His dad said, "I thought I told you what to say
when you came to that creek!"
"I said what you told me dad, and when I did,
Satan pushed me in!"
Extended Service no obligation quote.
Get the extra protection you and your family need on
the road right here:
Cover most vehicle with less than 125,000 miles and
less than 10 years old.
- 24-Hour Roadside Assistance
- Car Rental Benefits.
- Trip Interruption Benefit.
- Extended Towing Benefits
Go here for details:
An old fellow came into the hospital truly on
death's door due to an infected gallbladder.
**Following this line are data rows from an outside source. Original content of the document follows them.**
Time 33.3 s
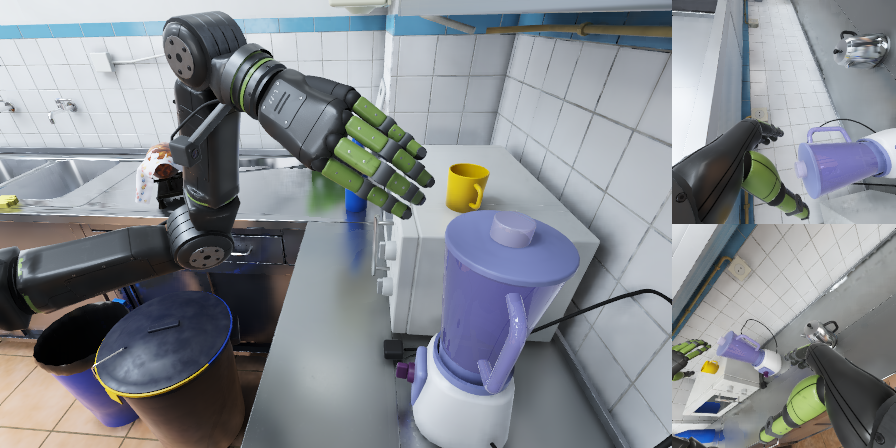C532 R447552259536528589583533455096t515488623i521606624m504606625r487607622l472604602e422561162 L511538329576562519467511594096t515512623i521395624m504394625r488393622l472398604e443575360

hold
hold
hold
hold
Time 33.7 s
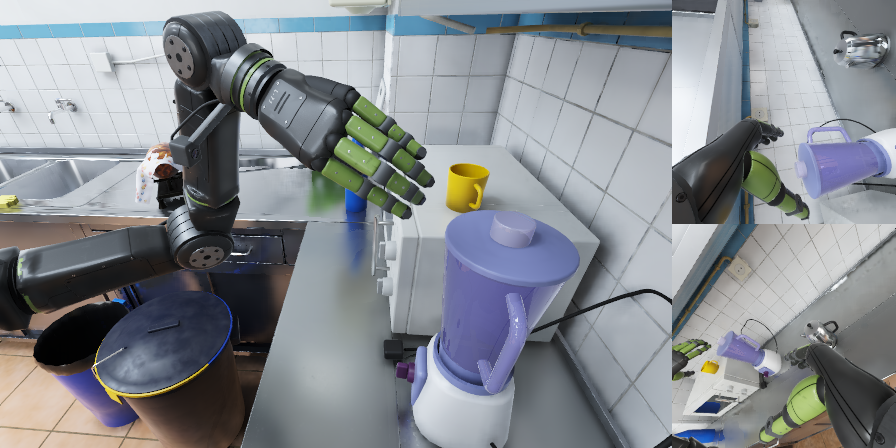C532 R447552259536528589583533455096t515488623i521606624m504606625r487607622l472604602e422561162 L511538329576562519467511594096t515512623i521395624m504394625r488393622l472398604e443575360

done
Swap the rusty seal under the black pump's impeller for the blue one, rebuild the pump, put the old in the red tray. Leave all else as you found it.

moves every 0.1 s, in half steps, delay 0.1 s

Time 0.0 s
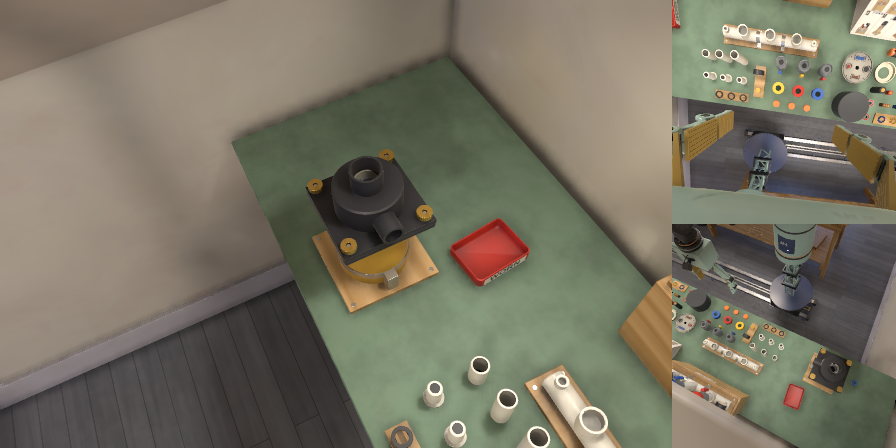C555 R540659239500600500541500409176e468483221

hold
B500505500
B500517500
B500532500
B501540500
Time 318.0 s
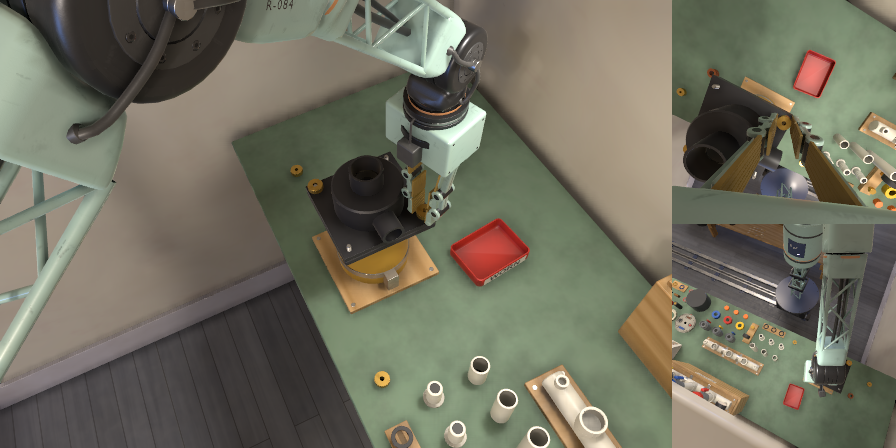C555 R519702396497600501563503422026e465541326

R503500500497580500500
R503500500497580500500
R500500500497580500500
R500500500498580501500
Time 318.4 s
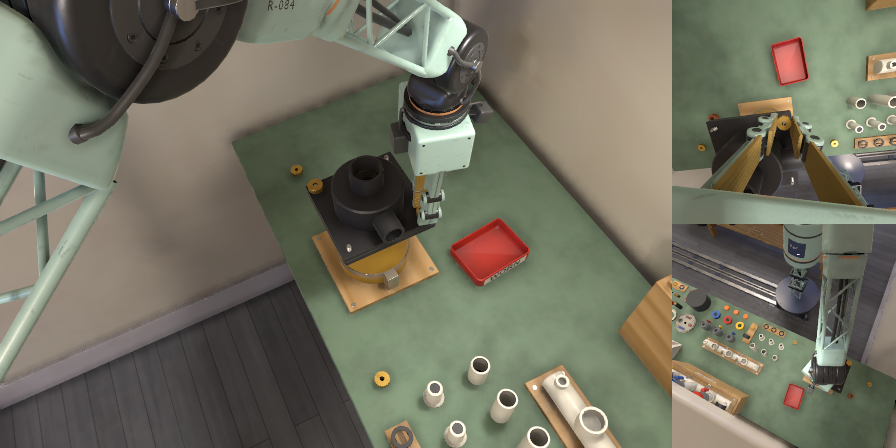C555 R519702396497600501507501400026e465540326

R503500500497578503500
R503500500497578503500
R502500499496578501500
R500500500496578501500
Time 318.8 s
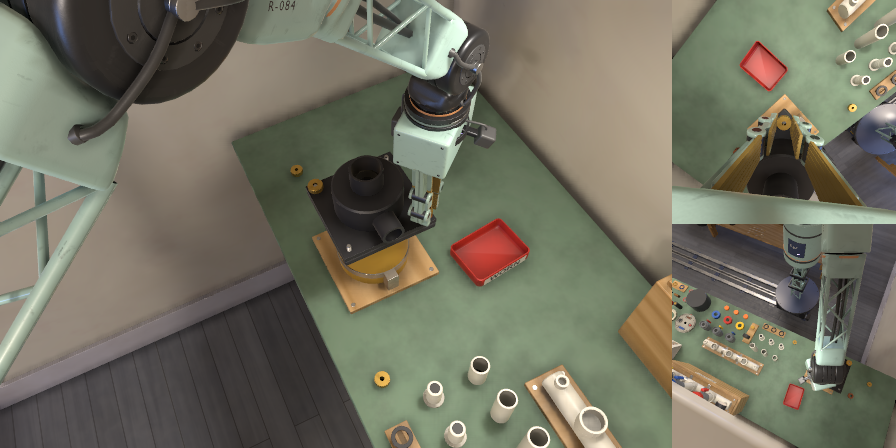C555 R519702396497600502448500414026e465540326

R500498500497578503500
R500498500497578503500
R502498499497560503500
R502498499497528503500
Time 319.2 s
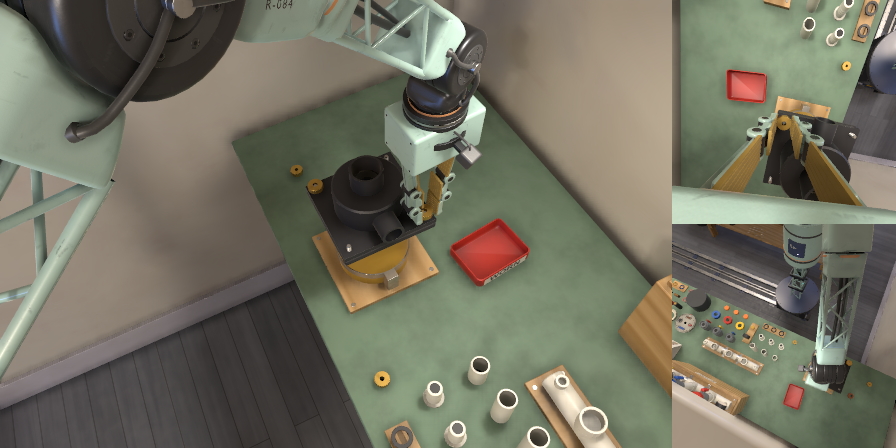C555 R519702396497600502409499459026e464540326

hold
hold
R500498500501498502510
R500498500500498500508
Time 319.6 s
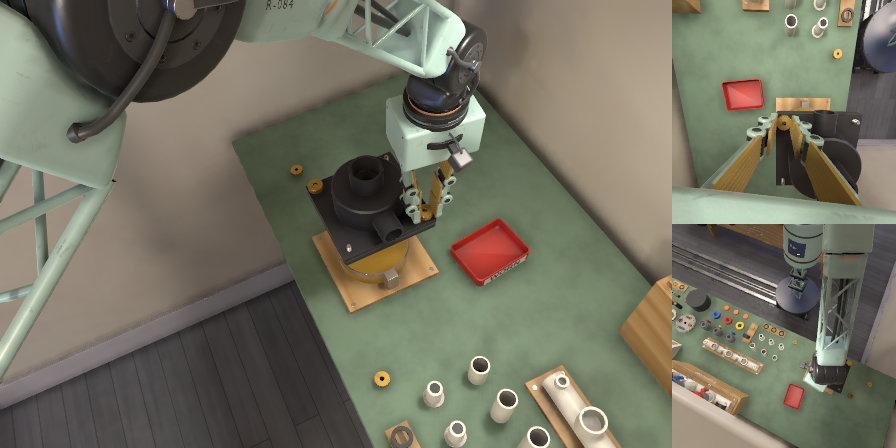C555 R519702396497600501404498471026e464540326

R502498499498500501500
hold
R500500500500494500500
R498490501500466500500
The surgeon who removed the gallbladder was adamant
that his patients be up and walking in the hall the
day after surgery, to help prevent blood clots
forming in the leg veins. The nurses walked the
patient in the hall as ordered, and after the
third day the nurse told how he complained bitterly
each time they did. The surgeon told them to keep
After a week, the patient was ready to go. His family
came to pick him up and thanked the surgeon profusely
for what he had done for their father. The surgeon
was pleased and appreciated the thanks, but told
them that it was really a simple operation and we
had been lucky to get him in time. "But doctor,
you don't understand," they said, "Dad hasn't walked
in over a year!"
DISH Network Plans starting at $24.99/mo
Why would you ever pay more?
Get the best deal in TV!
12-months w/24 month agreement
Find out if your zip code qualifies for this special internet offer
Mother had decided to trim her household budget wherever possible,
instead of having a dress dry-cleaned she washed it by hand. Proud
her savings, she boasted to my father, "Just think, we are five
dollars richer because I washed this dress by hand."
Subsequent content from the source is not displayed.